Prospective Diagnostic Accuracy and Technical Feasibility of Artificial Intelligence-Assisted Rib Fracture Detection on Chest Radiographs: Observational Study.
Authors
Affiliations (5)
Affiliations (5)
- Department of Emergency Medicine, Mackay Memorial Hospital, Taipei, Taiwan.
- Graduate Institute of Biomedical Informatics, College of Medical Science and Technology, Taipei Medical University, 9F, Education & Research Building, Shuang-Ho Campus, No. 301, Yuantong Rd., Zhonghe Dist., New Taipei City, 235603, Taiwan, 886 266202589 ext 10929.
- College of Medicine, Mackay Medical University, New Taipei City, Taiwan.
- Division of Plastic Surgery, Mackay Memorial Hospital, Taipei, Taiwan.
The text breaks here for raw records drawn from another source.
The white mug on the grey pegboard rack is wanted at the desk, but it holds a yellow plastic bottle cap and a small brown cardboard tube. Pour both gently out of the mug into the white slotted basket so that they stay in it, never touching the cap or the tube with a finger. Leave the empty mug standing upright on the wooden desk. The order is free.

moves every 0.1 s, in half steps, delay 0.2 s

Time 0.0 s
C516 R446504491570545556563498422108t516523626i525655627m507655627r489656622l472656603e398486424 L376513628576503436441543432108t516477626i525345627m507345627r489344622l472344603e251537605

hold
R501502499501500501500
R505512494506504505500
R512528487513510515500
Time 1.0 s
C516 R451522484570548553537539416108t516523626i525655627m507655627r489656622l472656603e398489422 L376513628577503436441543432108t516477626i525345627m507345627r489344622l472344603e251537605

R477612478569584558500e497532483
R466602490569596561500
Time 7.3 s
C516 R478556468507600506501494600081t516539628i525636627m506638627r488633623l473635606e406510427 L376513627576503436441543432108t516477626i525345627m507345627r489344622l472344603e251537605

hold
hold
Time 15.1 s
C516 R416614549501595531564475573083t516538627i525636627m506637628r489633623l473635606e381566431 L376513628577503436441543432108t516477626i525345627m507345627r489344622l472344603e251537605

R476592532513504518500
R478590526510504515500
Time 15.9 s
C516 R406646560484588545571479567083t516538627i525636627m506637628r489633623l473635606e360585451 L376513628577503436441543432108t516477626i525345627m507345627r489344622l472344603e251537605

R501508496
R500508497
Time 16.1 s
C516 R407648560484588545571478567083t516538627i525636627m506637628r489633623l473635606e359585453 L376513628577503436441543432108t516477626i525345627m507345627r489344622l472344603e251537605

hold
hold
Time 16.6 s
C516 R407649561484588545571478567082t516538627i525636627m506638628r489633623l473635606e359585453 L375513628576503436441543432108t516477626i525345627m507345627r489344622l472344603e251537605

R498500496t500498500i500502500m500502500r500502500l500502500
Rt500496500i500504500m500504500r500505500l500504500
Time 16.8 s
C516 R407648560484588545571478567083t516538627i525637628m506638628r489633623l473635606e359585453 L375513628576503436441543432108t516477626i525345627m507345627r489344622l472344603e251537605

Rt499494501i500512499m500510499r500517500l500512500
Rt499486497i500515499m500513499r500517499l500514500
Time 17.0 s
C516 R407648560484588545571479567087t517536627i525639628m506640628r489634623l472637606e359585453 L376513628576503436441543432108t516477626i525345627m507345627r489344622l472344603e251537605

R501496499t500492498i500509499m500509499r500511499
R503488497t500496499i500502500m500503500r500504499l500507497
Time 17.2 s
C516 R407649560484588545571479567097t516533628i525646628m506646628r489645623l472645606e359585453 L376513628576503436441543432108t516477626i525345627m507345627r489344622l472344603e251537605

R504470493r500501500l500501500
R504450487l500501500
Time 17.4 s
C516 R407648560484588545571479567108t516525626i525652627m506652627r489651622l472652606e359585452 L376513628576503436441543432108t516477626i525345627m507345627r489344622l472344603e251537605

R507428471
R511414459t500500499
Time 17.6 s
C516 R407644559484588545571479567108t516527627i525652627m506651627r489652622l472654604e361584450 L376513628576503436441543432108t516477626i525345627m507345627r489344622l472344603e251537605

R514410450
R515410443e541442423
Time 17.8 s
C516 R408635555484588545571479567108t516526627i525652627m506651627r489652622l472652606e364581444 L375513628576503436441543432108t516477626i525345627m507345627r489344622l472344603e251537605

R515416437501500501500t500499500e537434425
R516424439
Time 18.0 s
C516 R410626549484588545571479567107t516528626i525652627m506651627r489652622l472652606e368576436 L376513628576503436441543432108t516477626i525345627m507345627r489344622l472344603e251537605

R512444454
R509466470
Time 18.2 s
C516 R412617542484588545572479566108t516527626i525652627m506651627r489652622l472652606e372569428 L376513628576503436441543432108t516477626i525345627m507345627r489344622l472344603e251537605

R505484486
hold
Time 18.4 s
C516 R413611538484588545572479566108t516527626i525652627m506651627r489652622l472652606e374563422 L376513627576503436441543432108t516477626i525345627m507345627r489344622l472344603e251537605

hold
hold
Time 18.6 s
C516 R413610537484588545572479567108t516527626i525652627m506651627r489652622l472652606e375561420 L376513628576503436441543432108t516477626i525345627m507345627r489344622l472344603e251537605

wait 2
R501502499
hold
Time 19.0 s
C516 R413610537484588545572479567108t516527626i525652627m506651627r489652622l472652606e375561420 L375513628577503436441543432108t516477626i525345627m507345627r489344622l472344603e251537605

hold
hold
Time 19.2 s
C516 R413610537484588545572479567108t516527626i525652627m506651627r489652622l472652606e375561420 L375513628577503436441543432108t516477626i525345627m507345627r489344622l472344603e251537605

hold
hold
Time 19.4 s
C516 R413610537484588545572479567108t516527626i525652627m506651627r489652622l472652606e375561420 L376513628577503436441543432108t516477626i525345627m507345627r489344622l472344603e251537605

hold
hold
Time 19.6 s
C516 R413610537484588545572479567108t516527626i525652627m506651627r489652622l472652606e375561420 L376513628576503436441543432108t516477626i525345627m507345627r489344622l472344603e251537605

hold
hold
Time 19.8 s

- Clinical Big Data Research, Taipei Medical University Hospital, Taipei City, Taiwan.
Abstract
Rib fractures are present in 10%-15% of thoracic trauma cases but are often missed on chest radiographs, delaying diagnosis and treatment. Artificial intelligence (AI) may improve detection and triage in emergency settings. This study aims to evaluate diagnostic accuracy, processing speed, and technical feasibility of an artificial intelligence-assisted rib fracture detection system using prospectively collected data within a real-world, high-volume emergency department workflow. We conducted an observational feasibility study with prospective data collection of a faster region-based convolutional neural network-based AI model deployed in the emergency department to analyze 23,251 real-world chest radiographs (22,946 anteroposterior; 305 oblique) from April 1 to July 2, 2023. This study was approved by the Institutional Review Board of MacKay Memorial Hospital (IRB No. 20MMHIS483e). AI operated passively, without influencing clinical decision-making. The reference standard was the final report issued by board-certified radiologists. A subset of discordant cases underwent post hoc computed tomography review for exploratory analysis. AI achieved 74.5% sensitivity (95% CI 0.708-0.780), 93.3% specificity (95% CI 0.930-0.937), 24.2% positive predictive value, and 99.2% negative predictive value. Median inference time was 10.6 seconds versus 3.3 hours for radiologist reports (paired Wilcoxon signed-rank test W=112 987.5, P<.001). The analysis revealed peak imaging demand between 08:00 and 16:00 and Thursday-Saturday evenings. A 14-day graphics processing unit outage underscored the importance of infrastructure resilience. The AI system demonstrated strong technical feasibility for real-time rib fracture detection in a high-volume emergency department setting, with rapid inference and stable performance during prospective deployment. Although the system showed high negative predictive value, the observed false-positive and false-negative rates indicate that it should be considered a supportive screening tool rather than a stand-alone diagnostic solution or a replacement for clinical judgment. These findings support further clinician-in-the-loop studies to evaluate clinical feasibility, workflow integration, and impact on diagnostic decision-making. However, interpretation is limited by reliance on radiology reports as the reference standard and the system's passive, non-interventional deployment.